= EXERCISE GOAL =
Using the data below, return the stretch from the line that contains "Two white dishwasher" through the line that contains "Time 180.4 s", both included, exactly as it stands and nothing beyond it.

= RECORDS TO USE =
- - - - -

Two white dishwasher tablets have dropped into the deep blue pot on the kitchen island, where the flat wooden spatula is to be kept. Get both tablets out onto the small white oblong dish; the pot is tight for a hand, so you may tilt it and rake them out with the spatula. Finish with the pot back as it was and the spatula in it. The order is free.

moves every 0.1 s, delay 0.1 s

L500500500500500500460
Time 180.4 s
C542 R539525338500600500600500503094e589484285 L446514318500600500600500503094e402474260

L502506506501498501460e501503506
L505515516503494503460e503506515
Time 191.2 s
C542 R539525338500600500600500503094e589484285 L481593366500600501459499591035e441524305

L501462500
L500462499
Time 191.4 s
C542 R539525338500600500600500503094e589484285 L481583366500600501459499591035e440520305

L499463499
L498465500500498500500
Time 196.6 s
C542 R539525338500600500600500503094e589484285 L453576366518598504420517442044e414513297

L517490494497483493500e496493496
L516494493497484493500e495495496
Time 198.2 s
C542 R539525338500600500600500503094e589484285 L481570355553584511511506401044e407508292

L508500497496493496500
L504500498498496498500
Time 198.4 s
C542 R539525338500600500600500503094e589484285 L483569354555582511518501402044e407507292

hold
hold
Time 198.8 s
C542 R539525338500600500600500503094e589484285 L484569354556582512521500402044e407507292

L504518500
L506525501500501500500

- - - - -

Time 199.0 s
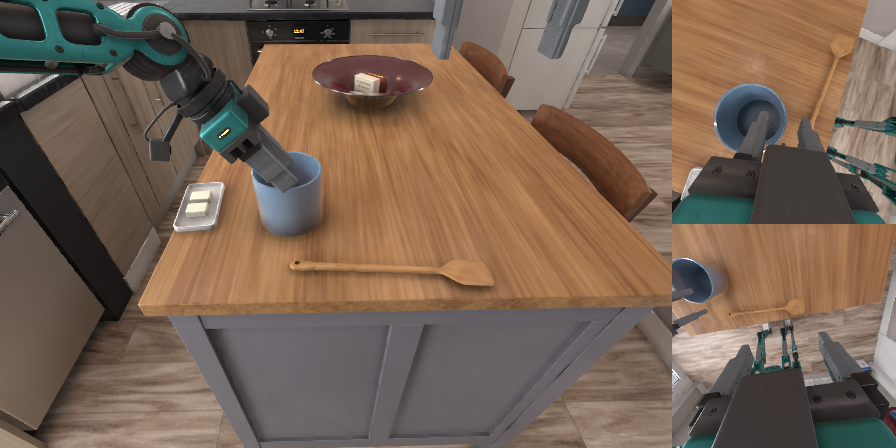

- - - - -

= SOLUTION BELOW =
Two white dishwasher tablets have dropped into the deep blue pot on the kitchen island, where the flat wooden spatula is to be kept. Get both tablets out onto the small white oblong dish; the pot is tight for a hand, so you may tilt it and rake them out with the spatula. Finish with the pot back as it was and the spatula in it. The order is free.

moves every 0.1 s, delay 0.1 s

L500500500500500500460
Time 180.4 s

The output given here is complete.